Derren Brown is a great big cheating liar. Or so my old mucker Rod Liddle reckoned last week in his Spectator blog. Derren Brown’s Apocalypse was ‘clearly, demonstrably, faked’, declared Rod. Well, I guess that settles it then. Or does it? First some background for those of you who missed it. (Though my advice for those of you who did is: stop reading now and watch both episodes immediately on Channel 4’s 4oD catch-up site.) Derren Brown’s Apocalypse (Channel 4, last Friday) was — or, pace Rod, purported to be — an extraordinarily bold TV experiment. Part horror movie, part therapy session, its aim was to turn around the life of a selfish, boorish waster called Steven using the novel method of persuading him that he was one of the few humans left alive in a world taken over by zombies.
If this sounds implausible I’d quite agree.
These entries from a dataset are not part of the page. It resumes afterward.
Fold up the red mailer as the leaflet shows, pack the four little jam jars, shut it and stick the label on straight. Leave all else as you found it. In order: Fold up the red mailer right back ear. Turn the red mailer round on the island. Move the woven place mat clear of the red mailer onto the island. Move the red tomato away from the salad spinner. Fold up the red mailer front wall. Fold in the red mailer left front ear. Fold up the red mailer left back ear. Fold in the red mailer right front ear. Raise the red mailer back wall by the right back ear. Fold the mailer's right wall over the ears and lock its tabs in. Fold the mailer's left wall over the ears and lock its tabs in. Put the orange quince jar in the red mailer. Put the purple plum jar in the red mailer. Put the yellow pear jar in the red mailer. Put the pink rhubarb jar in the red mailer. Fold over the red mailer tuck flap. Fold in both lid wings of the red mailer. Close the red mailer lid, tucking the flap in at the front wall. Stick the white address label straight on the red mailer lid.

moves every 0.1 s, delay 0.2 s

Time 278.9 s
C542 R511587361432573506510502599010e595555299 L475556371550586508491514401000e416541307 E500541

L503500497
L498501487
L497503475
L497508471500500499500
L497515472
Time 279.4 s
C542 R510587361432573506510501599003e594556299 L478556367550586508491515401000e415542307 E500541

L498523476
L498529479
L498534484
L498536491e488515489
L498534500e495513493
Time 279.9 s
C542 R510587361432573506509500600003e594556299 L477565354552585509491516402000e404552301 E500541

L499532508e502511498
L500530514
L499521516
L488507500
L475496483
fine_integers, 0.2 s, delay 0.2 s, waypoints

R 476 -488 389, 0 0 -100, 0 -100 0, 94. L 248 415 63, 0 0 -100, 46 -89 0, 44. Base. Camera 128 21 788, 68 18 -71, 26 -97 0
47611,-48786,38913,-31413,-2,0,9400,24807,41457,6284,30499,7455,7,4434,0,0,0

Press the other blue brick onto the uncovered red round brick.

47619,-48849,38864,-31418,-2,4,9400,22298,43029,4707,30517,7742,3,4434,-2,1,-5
But not impossible, as anyone familiar with Brown’s meticulous working methods would know. First, Brown selects his targets carefully, from a large group of volunteers who have proved susceptible to hypnosis. Second, he goes to enormous lengths to lay the groundwork for the psychological trick he is about to play on them.
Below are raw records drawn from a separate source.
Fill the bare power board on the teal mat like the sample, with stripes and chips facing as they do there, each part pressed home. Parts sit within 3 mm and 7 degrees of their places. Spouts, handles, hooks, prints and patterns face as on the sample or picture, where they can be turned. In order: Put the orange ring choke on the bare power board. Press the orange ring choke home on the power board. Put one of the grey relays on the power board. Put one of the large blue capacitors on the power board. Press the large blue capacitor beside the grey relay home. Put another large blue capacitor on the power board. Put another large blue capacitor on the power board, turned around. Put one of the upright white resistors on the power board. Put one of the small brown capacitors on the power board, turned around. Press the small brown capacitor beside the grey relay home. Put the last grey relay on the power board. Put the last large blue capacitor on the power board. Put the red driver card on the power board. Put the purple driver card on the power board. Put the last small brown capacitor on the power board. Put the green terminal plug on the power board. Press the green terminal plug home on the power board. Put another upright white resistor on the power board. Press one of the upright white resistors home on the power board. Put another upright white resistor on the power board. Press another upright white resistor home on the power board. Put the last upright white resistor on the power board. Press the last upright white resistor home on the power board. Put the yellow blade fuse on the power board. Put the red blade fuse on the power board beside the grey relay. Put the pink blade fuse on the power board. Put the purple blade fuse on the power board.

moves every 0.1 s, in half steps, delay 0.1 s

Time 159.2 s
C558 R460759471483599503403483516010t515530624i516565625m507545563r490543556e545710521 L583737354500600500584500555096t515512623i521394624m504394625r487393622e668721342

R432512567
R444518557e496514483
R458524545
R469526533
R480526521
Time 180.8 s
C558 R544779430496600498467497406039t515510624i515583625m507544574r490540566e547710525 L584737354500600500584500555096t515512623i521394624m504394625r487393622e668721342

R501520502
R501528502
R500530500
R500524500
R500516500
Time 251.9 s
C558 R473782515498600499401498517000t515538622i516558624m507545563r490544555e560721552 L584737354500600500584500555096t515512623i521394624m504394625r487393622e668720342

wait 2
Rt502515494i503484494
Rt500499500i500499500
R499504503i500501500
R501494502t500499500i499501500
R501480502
In the case of Apocalypse, the trick was to persuade Steven that our planet has been struck by a meteor shower carrying some kind of space virus that has turned all those it touches into zombies. Travelling by coach to what he thought was a rock concert, Steven instead found himself entering a nightmare: explosions all around as those meteors crashed to earth; screaming, terrified passengers. What he didn’t know was that they were all actors and that the stranger who sidled up to him in the mayhem and whispered a cue word in his ear was Derren Brown, putting him into an hypnotic trance state.